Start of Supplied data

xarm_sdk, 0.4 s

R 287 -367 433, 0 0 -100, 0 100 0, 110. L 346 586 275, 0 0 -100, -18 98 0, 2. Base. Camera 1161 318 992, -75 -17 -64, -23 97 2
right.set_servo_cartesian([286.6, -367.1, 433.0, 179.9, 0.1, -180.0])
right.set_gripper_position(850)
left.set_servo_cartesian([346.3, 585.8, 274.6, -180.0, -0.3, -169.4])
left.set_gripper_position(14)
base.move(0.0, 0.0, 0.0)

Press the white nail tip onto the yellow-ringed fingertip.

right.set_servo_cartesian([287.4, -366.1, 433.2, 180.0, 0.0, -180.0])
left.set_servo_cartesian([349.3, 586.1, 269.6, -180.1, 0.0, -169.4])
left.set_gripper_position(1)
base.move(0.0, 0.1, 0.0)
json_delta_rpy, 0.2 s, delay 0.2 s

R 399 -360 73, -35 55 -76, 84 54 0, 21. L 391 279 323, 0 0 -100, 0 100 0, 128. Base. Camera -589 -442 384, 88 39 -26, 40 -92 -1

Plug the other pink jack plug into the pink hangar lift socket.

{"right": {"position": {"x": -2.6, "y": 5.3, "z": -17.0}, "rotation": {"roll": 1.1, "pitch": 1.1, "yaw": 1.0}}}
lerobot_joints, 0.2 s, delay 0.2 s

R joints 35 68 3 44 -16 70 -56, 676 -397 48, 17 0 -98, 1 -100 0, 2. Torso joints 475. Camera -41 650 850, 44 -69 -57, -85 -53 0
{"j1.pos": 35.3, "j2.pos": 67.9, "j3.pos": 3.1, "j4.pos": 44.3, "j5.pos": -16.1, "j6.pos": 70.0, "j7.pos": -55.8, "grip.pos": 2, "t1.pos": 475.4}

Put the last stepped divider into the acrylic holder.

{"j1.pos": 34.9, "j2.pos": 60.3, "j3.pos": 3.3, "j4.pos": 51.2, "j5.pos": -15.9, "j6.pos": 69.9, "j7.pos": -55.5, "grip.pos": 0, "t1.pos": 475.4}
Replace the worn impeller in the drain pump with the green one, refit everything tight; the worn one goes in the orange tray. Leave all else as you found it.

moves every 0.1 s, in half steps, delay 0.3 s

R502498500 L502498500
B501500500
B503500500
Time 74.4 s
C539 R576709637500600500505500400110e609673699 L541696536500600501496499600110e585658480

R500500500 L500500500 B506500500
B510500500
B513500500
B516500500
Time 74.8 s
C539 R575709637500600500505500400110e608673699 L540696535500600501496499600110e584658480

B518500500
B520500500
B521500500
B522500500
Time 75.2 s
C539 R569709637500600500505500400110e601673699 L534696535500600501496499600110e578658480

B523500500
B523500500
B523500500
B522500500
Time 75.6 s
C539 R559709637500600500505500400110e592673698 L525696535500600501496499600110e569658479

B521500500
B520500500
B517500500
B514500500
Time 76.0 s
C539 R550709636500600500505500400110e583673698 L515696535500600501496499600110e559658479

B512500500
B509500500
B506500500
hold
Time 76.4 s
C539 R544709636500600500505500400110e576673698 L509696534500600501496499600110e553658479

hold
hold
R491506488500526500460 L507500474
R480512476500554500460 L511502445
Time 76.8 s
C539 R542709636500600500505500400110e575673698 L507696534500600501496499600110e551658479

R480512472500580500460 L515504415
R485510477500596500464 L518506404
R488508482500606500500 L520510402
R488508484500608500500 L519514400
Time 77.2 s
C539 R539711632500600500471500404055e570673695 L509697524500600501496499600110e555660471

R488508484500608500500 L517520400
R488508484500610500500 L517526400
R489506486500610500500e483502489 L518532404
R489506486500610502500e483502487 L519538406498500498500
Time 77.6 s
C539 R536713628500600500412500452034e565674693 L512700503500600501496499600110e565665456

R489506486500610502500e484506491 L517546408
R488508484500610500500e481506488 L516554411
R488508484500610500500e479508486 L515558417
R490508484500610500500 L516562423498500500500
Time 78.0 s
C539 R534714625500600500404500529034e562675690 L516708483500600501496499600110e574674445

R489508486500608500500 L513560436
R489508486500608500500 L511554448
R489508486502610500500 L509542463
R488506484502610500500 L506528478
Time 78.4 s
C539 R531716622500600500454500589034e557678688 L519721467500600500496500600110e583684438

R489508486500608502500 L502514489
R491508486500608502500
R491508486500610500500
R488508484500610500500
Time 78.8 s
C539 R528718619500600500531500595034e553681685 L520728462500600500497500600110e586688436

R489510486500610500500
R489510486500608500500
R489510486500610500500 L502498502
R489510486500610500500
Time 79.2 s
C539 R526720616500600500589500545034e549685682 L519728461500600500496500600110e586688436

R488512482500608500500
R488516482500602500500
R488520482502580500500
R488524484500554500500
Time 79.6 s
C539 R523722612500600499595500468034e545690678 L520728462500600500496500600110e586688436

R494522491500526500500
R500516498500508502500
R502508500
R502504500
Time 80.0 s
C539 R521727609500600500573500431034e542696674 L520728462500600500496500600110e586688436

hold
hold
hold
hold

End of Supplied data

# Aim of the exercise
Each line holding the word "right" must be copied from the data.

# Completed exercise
right.set_servo_cartesian([286.6, -367.1, 433.0, 179.9, 0.1, -180.0])
right.set_gripper_position(850)
right.set_servo_cartesian([287.4, -366.1, 433.2, 180.0, 0.0, -180.0])
{"right": {"position": {"x": -2.6, "y": 5.3, "z": -17.0}, "rotation": {"roll": 1.1, "pitch": 1.1, "yaw": 1.0}}}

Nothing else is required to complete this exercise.